Migration: Themes of the Rathbones Folio Prize shortlist

For more than a half-a-century, as people all over the world have left their homes in search of peace and prosperity, migration has been one of contemporary literature’s central subjects. 

3 May 2018

From Chimamanda Ngozi Adichie to VS Naipaul, some of modern fiction’s biggest names have told the stories of individuals who cross continents in the hope of finding their place in the world. A character in Naipaul’s A Bend in the River (1979) gets to the nub when he wonders about poor African immigrants struggling in London: “What happens to these people? Where do they go? How do they live? Do they go back home? Do they have homes to go back to?”

These questions are even more pertinent today than they were when Naipaul was writing, which is why it is not surprising to find migration as a recurring theme in books highlighted by the Rathbones Folio Prize. Two of this year’s judges have even tackled migration in their recent work. Jim Crace’s novel Harvest (2013) is set in a medieval agricultural community but its themes of dispossession and exploitation speak powerfully to our modern globalised age. Nikesh Shukla edited The Good Immigrant (2016), an anthology which couldn’t have been more timely when it appeared a few months after Britain had voted for Brexit, in part due to fear and resentment of immigrants.

Since its inception in 2014, winners of the literary prize have been concerned with migration. In 2015, the prize went to Akhil Sharma’s devastating and hilarious Family Life, which tells the story of a family’s move from Delhi to New York. Last year’s winner, The Return, is about the Libyan exile Hisham Matar revisiting his country after the Arab Spring and trying to find out what happened to his father who was imprisoned by Colonel Gaddafi’s forces. It is a classic example of how one person’s story can take readers behind the headlines and statistics to show how historical events shape individual lives.   

Xiaolu Guo’s memoir Once Upon a Time in the East, which is nominated for the 2018 Rathbones Folio Prize, charts the author’s journey from East to West. “I was born an orphan,” writes Guo at the beginning of the book, describing how she was given away at birth to foster parents in rural China. A couple of years later, she went to live with her grandparents in Shitang, a fishing village where a monk said of Guo: “This girl is a peasant warrior, she will travel the Nine Continents.”
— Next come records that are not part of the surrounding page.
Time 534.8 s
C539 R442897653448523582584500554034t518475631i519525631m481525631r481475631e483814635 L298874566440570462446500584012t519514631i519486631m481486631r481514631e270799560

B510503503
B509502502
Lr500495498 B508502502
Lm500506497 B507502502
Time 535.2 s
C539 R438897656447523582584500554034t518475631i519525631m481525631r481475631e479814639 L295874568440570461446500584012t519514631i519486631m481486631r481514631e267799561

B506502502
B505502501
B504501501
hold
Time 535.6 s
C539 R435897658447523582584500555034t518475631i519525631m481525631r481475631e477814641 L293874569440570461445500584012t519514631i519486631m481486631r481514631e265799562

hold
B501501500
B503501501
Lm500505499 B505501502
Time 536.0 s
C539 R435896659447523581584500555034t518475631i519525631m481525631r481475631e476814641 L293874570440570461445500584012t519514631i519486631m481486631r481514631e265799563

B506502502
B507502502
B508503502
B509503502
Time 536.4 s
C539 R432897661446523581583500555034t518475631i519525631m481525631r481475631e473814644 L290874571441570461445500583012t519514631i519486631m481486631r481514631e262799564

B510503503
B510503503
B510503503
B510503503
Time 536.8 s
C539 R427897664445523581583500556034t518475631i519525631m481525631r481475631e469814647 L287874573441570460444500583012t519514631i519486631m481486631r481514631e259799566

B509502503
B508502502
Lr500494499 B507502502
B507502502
The monk’s words proved prescient and, after being reunited with her parents and studying film in Beijing, Guo arrived in Britain on a scholarship in 2002. At first, Guo was lonely but, eventually, she found amid the dirt and dynamism of East London the place where she could truly express herself as an artist. She still faced another problem: “I was once again illiterate. I had to learn how to speak and write in another language otherwise I couldn’t create a life in the West.” Guo, who had previously published fiction in Chinese, has since published four novels in English. Her memoir gives western readers valuable insights into life in China and shows how Guo’s place on the peripheries between cultures informs her art.

The other book on this year’s Rathbones Folio Prize shortlist, that’s directly concerned with migration, is Mohsin Hamid’s fourth novel Exit West. It tells the story of Nadia and Saeed, a young couple who flee their unnamed country after it descends into civil war. Hamid’s prose is hypnotically fluent but his long sentences, which often contain multiple clauses and digressions, convey his characters’ disorientation, as they move around the world.

In Britain, the couple encounter a “nativist backlash”. They, along with other refugees, are ghettoised in a community labelled “dark London.” Hamid’s depiction of the nativists is all the more potent for his attempts to understand where they’re coming from.

Of course, Nadia and Saeed are not just refugees and Exist West succeeds at showing the reader that the people fleeing conflicts in Syria and elsewhere today have as many hopes, contradictions, quirks, qualities and flaws as the rest of us.    

Once Upon a Time in the East and Exit West are very different books. Guo’s memoir is about one extraordinary life, whereas Hamid’s novel is a universal story of ordinary people in exceptional circumstances. But both remind us that the human story is one of migration, which is why the subject has fascinated writers from Homer onwards and is likely to feature on Rathbones Folio Prize shortlists well beyond 2018. As Hamid writes: “We are all migrants through time.”